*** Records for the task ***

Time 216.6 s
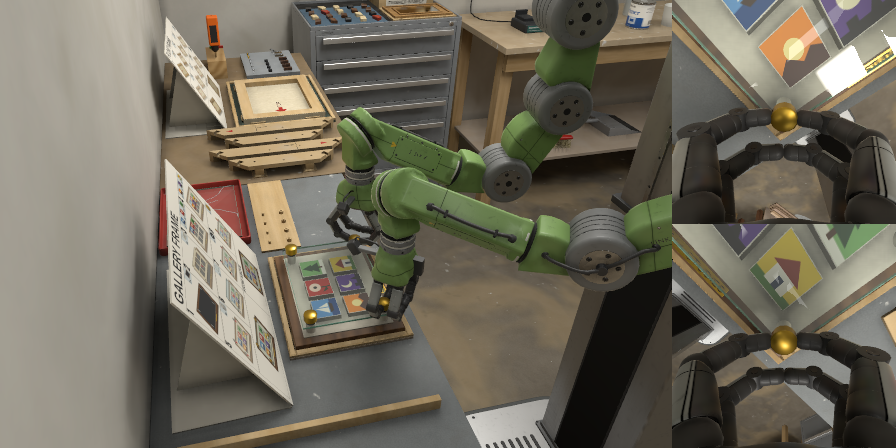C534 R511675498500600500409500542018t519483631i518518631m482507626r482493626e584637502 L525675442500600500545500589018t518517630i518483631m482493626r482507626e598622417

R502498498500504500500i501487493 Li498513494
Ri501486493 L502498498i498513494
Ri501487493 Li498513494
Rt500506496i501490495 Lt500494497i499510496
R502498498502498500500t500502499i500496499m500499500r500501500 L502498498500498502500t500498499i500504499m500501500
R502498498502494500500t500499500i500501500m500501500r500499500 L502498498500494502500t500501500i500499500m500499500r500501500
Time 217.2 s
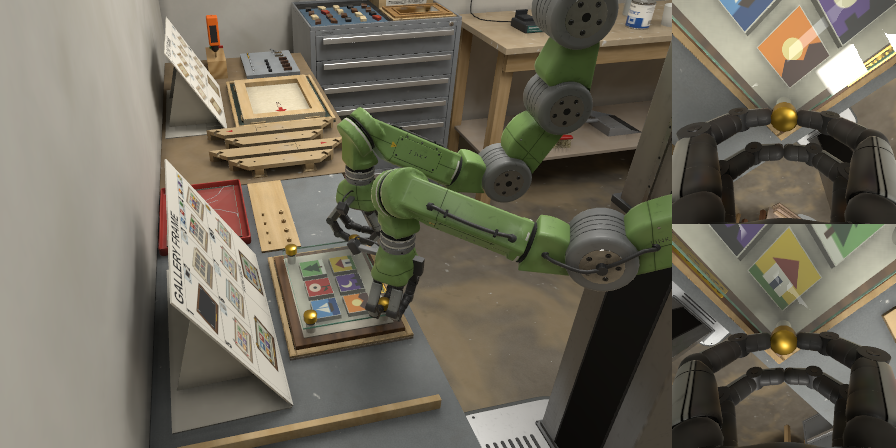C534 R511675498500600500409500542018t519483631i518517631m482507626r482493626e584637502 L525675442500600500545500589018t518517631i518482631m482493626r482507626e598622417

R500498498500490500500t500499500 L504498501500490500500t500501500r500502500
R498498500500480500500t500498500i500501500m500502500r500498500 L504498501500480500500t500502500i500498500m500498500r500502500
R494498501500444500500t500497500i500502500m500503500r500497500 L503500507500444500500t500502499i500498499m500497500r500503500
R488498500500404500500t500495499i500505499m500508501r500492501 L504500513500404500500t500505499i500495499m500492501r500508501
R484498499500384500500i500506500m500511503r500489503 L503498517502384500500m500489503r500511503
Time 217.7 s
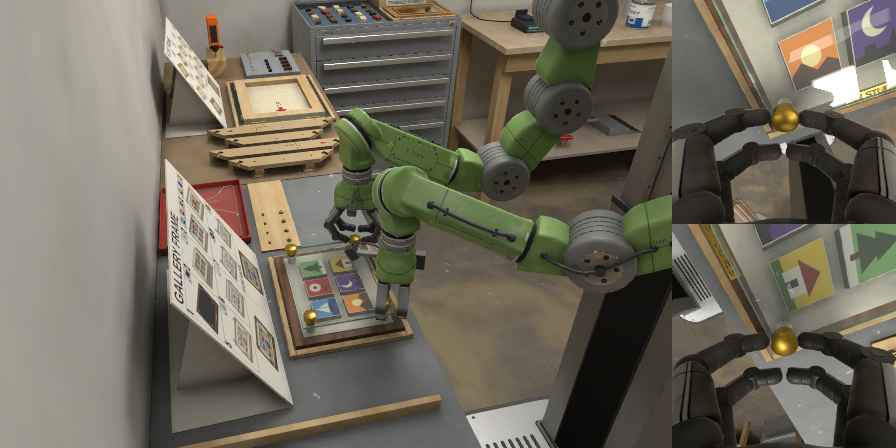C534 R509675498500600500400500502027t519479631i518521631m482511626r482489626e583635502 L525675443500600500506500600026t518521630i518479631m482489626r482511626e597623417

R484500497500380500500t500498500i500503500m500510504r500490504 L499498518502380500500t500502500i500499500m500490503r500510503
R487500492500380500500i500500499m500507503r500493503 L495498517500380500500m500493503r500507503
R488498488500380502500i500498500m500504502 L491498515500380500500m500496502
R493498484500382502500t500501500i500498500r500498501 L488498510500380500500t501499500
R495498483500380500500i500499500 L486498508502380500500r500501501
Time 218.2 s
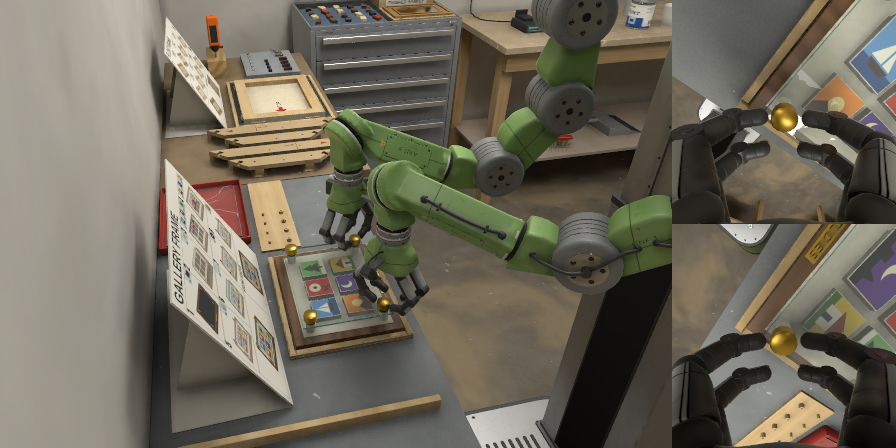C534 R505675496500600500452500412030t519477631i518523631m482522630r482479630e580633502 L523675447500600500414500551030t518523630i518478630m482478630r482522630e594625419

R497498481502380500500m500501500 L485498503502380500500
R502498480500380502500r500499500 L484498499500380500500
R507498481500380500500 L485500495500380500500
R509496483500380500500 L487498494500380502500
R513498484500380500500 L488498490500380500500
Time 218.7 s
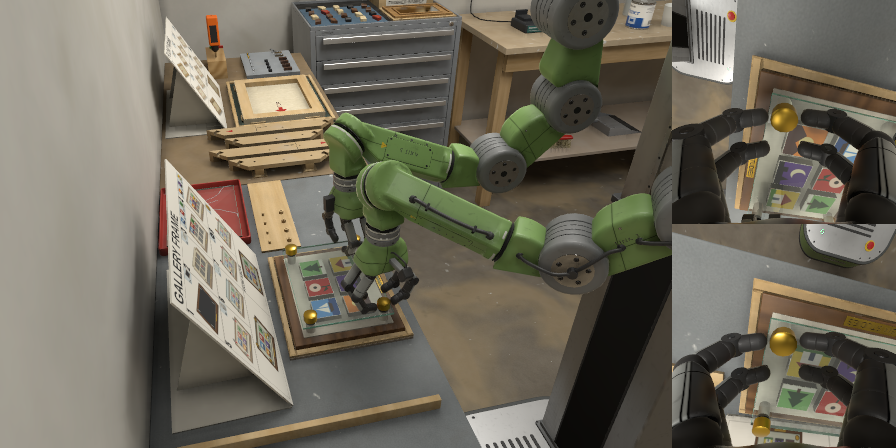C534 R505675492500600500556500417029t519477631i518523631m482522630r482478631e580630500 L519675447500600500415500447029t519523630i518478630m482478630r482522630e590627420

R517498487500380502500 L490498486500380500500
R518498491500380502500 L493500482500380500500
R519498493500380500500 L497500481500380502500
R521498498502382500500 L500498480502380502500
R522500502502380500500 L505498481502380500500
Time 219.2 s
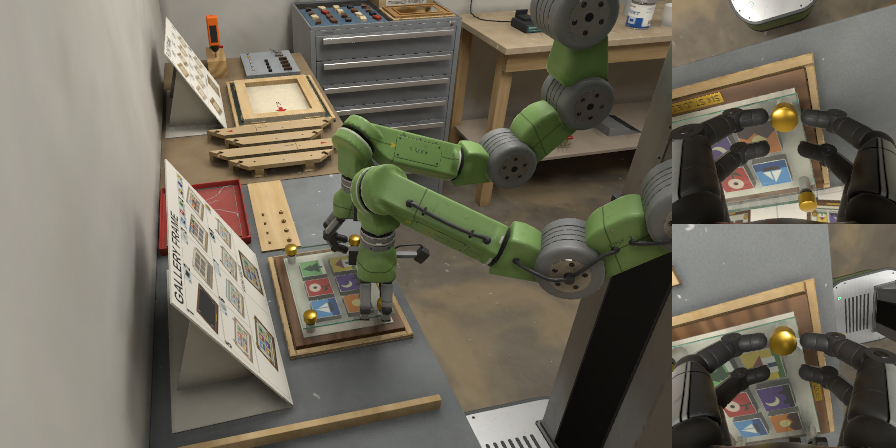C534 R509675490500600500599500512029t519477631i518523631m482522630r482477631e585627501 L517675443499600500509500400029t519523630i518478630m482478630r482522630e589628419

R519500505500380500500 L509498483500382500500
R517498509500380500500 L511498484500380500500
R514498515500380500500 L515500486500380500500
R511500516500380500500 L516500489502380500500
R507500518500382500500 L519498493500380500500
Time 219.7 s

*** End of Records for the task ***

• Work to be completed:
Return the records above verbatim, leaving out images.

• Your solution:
Time 216.6 s
C534 R511675498500600500409500542018t519483631i518518631m482507626r482493626e584637502 L525675442500600500545500589018t518517630i518483631m482493626r482507626e598622417

R502498498500504500500i501487493 Li498513494
Ri501486493 L502498498i498513494
Ri501487493 Li498513494
Rt500506496i501490495 Lt500494497i499510496
R502498498502498500500t500502499i500496499m500499500r500501500 L502498498500498502500t500498499i500504499m500501500
R502498498502494500500t500499500i500501500m500501500r500499500 L502498498500494502500t500501500i500499500m500499500r500501500
Time 217.2 s
C534 R511675498500600500409500542018t519483631i518517631m482507626r482493626e584637502 L525675442500600500545500589018t518517631i518482631m482493626r482507626e598622417

R500498498500490500500t500499500 L504498501500490500500t500501500r500502500
R498498500500480500500t500498500i500501500m500502500r500498500 L504498501500480500500t500502500i500498500m500498500r500502500
R494498501500444500500t500497500i500502500m500503500r500497500 L503500507500444500500t500502499i500498499m500497500r500503500
R488498500500404500500t500495499i500505499m500508501r500492501 L504500513500404500500t500505499i500495499m500492501r500508501
R484498499500384500500i500506500m500511503r500489503 L503498517502384500500m500489503r500511503
Time 217.7 s
C534 R509675498500600500400500502027t519479631i518521631m482511626r482489626e583635502 L525675443500600500506500600026t518521630i518479631m482489626r482511626e597623417

R484500497500380500500t500498500i500503500m500510504r500490504 L499498518502380500500t500502500i500499500m500490503r500510503
R487500492500380500500i500500499m500507503r500493503 L495498517500380500500m500493503r500507503
R488498488500380502500i500498500m500504502 L491498515500380500500m500496502
R493498484500382502500t500501500i500498500r500498501 L488498510500380500500t501499500
R495498483500380500500i500499500 L486498508502380500500r500501501
Time 218.2 s
C534 R505675496500600500452500412030t519477631i518523631m482522630r482479630e580633502 L523675447500600500414500551030t518523630i518478630m482478630r482522630e594625419

R497498481502380500500m500501500 L485498503502380500500
R502498480500380502500r500499500 L484498499500380500500
R507498481500380500500 L485500495500380500500
R509496483500380500500 L487498494500380502500
R513498484500380500500 L488498490500380500500
Time 218.7 s
C534 R505675492500600500556500417029t519477631i518523631m482522630r482478631e580630500 L519675447500600500415500447029t519523630i518478630m482478630r482522630e590627420

R517498487500380502500 L490498486500380500500
R518498491500380502500 L493500482500380500500
R519498493500380500500 L497500481500380502500
R521498498502382500500 L500498480502380502500
R522500502502380500500 L505498481502380500500
Time 219.2 s
C534 R509675490500600500599500512029t519477631i518523631m482522630r482477631e585627501 L517675443499600500509500400029t519523630i518478630m482478630r482522630e589628419

R519500505500380500500 L509498483500382500500
R517498509500380500500 L511498484500380500500
R514498515500380500500 L515500486500380500500
R511500516500380500500 L516500489502380500500
R507500518500382500500 L519498493500380500500
Time 219.7 s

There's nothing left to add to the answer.